Previously any requests to acquire memory wouldn't block; only
(subsequent) requests for execution would block (if another
caller had already consumed the memory quota). Now the requests
for memory can also also block.
It turns out in a brief test on my computer that soong_zip
runs about 10 to 20% faster with this change than without it.
The final step involving soong_zip decreased from about
3.6 sec to about 3.3 sec in tests on my computer.
When testing the process of re-zipping the contents of
angler-target_files*.zip , the time decreased from about
6.3 sec to about 5.3 sec in tests on my computer, and the
peak memory usage reported by `top` decreased from about
1.5g to 1g
Bug: 64536066
Test: m -j dist showcommands # which runs soong_zip to package everything
Change-Id: I0422e4c363c675bb7a93309fac4616c768bfbe8f
diff --git a/cmd/soong_zip/rate_limit.go b/cmd/soong_zip/rate_limit.go
index 9e95bc1..04102b7 100644
--- a/cmd/soong_zip/rate_limit.go
+++ b/cmd/soong_zip/rate_limit.go
@@ -15,71 +15,54 @@
package main
import (
+ "fmt"
"runtime"
)
type RateLimit struct {
- requests chan struct{}
- finished chan int
- released chan int
- stop chan struct{}
+ requests chan request
+ completions chan int64
+
+ stop chan struct{}
}
-// NewRateLimit starts a new rate limiter with maxExecs number of executions
-// allowed to happen at a time. If maxExecs is <= 0, it will default to the
-// number of logical CPUs on the system.
-//
-// With Finish and Release, we'll keep track of outstanding buffer sizes to be
-// written. If that size goes above maxMem, we'll prevent starting new
-// executions.
-//
-// The total memory use may be higher due to current executions. This just
-// prevents runaway memory use due to slower writes.

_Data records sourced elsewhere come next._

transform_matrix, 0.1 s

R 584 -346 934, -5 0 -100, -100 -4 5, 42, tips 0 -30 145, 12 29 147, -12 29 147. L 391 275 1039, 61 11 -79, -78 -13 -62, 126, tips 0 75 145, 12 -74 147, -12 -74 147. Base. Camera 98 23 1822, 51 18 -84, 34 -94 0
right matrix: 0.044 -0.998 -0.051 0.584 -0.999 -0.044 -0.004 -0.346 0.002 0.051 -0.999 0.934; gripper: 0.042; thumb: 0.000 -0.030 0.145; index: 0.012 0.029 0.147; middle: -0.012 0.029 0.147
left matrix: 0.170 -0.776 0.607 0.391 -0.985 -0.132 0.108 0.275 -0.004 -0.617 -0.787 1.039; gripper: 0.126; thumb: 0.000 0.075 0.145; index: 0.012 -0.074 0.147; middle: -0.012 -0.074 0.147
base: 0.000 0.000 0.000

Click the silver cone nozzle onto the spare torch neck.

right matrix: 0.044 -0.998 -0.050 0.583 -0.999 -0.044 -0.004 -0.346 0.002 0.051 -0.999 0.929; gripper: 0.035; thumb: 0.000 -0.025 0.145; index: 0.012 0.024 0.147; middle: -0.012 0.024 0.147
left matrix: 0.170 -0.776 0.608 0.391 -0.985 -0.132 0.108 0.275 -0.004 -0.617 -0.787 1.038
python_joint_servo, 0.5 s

-func NewRateLimit(maxExecs int, maxMem int64) *RateLimit {
- if maxExecs <= 0 {
- maxExecs = runtime.NumCPU()
- }
- if maxMem <= 0 {
- // Default to 512MB
- maxMem = 512 * 1024 * 1024
- }
+type request struct {
+ size int64
+ serviced chan struct{}
+}
+// NewRateLimit starts a new rate limiter that permits the usage of up to <capacity> at once,
+// except when no capacity is in use, in which case the first caller is always permitted
+func NewRateLimit(capacity int64) *RateLimit {
ret := &RateLimit{
- requests: make(chan struct{}),
+ requests: make(chan request),
+ completions: make(chan int64),
- // Let all of the pending executions to mark themselves as finished,
- // even if our goroutine isn't processing input.

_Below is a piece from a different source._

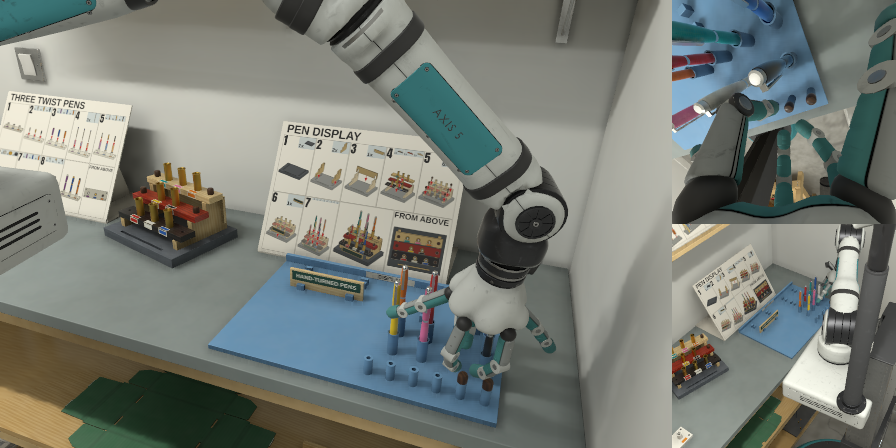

- finished: make(chan int, maxExecs),
-
- released: make(chan int),
- stop: make(chan struct{}),
+ stop: make(chan struct{}),
}
- go ret.goFunc(maxExecs, maxMem)
+ go ret.monitorChannels(capacity)
return ret
}
-// RequestExecution blocks until another execution can be allowed to run.

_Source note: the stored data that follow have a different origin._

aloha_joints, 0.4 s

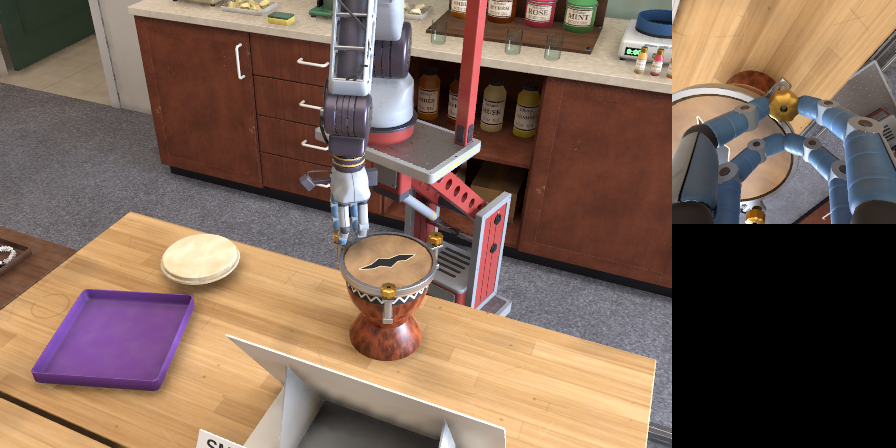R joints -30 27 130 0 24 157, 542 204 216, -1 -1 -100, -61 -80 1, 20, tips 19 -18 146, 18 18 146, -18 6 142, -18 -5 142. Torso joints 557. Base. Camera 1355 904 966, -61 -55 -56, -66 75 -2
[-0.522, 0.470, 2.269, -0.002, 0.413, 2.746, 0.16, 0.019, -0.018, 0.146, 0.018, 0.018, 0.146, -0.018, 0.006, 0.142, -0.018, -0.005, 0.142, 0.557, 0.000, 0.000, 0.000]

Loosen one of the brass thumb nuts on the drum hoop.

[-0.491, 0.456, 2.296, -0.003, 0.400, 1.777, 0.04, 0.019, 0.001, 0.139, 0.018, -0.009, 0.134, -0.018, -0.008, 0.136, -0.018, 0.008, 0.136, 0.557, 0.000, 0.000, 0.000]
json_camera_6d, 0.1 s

-func (r *RateLimit) RequestExecution() Execution {
- <-r.requests
- return r.finished
+// RequestExecution blocks until another execution of size <size> can be allowed to run.
+func (r *RateLimit) Request(size int64) {
+ request := request{
+ size: size,
+ serviced: make(chan struct{}, 1),
+ }
+
+ // wait for the request to be received
+ r.requests <- request
+
+ // wait for the request to be accepted
+ <-request.serviced
}
-type Execution chan<- int
-
-// Finish will mark your execution as finished, and allow another request to be
-// approved.
-//
-// bufferSize may be specified to count memory buffer sizes, and must be
-// matched with calls to RateLimit.Release to mark the buffers as released.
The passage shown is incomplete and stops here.